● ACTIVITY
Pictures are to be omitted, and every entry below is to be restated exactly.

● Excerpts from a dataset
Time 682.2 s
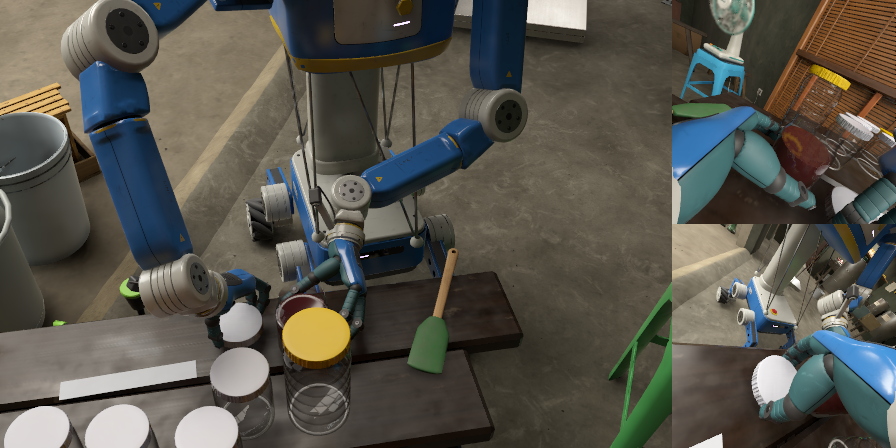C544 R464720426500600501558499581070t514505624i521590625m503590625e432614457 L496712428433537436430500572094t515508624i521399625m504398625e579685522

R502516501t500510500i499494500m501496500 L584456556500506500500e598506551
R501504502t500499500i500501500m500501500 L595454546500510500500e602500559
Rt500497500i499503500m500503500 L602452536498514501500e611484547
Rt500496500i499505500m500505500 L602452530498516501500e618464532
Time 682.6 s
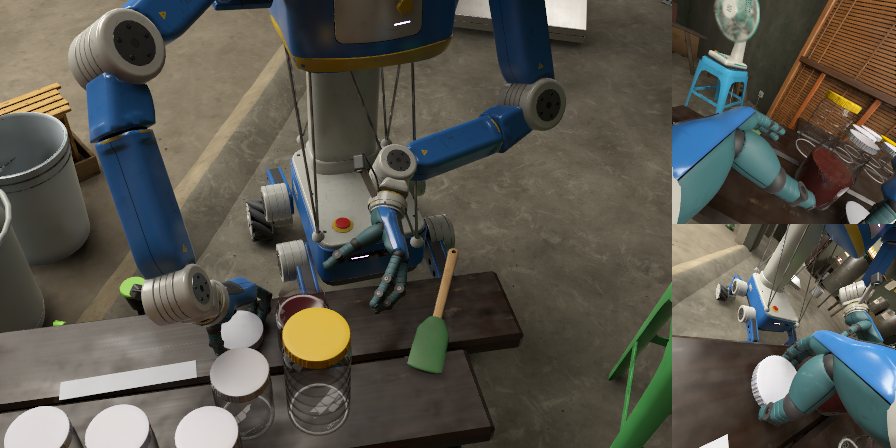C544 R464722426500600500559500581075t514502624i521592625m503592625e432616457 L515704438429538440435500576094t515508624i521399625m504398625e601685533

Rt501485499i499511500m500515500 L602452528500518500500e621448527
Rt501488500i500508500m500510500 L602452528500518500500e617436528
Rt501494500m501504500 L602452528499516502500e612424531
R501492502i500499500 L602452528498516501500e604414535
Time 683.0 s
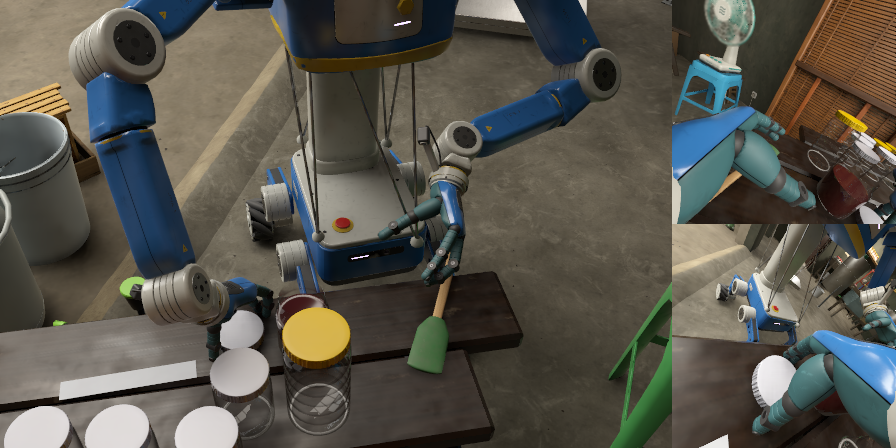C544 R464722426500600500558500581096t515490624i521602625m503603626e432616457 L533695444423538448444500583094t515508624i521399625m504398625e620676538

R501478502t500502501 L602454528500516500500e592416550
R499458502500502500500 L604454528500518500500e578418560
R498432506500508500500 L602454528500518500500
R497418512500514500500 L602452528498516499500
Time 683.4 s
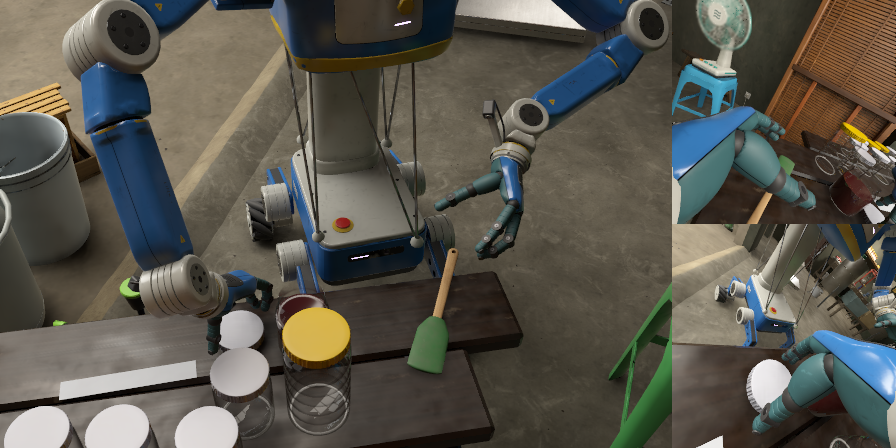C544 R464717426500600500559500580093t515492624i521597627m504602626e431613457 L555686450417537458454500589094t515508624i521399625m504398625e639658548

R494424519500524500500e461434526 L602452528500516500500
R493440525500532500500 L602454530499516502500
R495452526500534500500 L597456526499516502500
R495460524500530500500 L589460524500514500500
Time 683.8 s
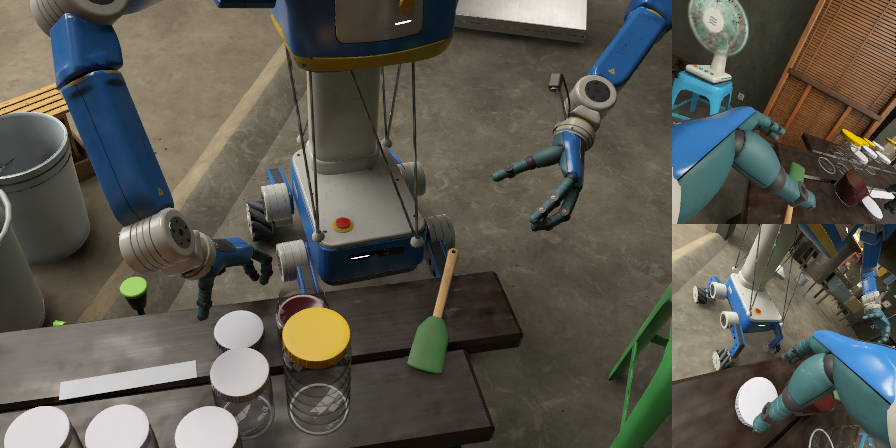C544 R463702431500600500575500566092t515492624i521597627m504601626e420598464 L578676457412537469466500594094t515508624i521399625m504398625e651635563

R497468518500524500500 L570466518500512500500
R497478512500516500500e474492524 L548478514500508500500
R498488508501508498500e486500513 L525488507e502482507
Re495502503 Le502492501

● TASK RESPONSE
Time 682.2 s
C544 R464720426500600501558499581070t514505624i521590625m503590625e432614457 L496712428433537436430500572094t515508624i521399625m504398625e579685522

R502516501t500510500i499494500m501496500 L584456556500506500500e598506551
R501504502t500499500i500501500m500501500 L595454546500510500500e602500559
Rt500497500i499503500m500503500 L602452536498514501500e611484547
Rt500496500i499505500m500505500 L602452530498516501500e618464532
Time 682.6 s
C544 R464722426500600500559500581075t514502624i521592625m503592625e432616457 L515704438429538440435500576094t515508624i521399625m504398625e601685533

Rt501485499i499511500m500515500 L602452528500518500500e621448527
Rt501488500i500508500m500510500 L602452528500518500500e617436528
Rt501494500m501504500 L602452528499516502500e612424531
R501492502i500499500 L602452528498516501500e604414535
Time 683.0 s
C544 R464722426500600500558500581096t515490624i521602625m503603626e432616457 L533695444423538448444500583094t515508624i521399625m504398625e620676538

R501478502t500502501 L602454528500516500500e592416550
R499458502500502500500 L604454528500518500500e578418560
R498432506500508500500 L602454528500518500500
R497418512500514500500 L602452528498516499500
Time 683.4 s
C544 R464717426500600500559500580093t515492624i521597627m504602626e431613457 L555686450417537458454500589094t515508624i521399625m504398625e639658548

R494424519500524500500e461434526 L602452528500516500500
R493440525500532500500 L602454530499516502500
R495452526500534500500 L597456526499516502500
R495460524500530500500 L589460524500514500500
Time 683.8 s
C544 R463702431500600500575500566092t515492624i521597627m504601626e420598464 L578676457412537469466500594094t515508624i521399625m504398625e651635563

R497468518500524500500 L570466518500512500500
R497478512500516500500e474492524 L548478514500508500500
R498488508501508498500e486500513 L525488507e502482507
Re495502503 Le502492501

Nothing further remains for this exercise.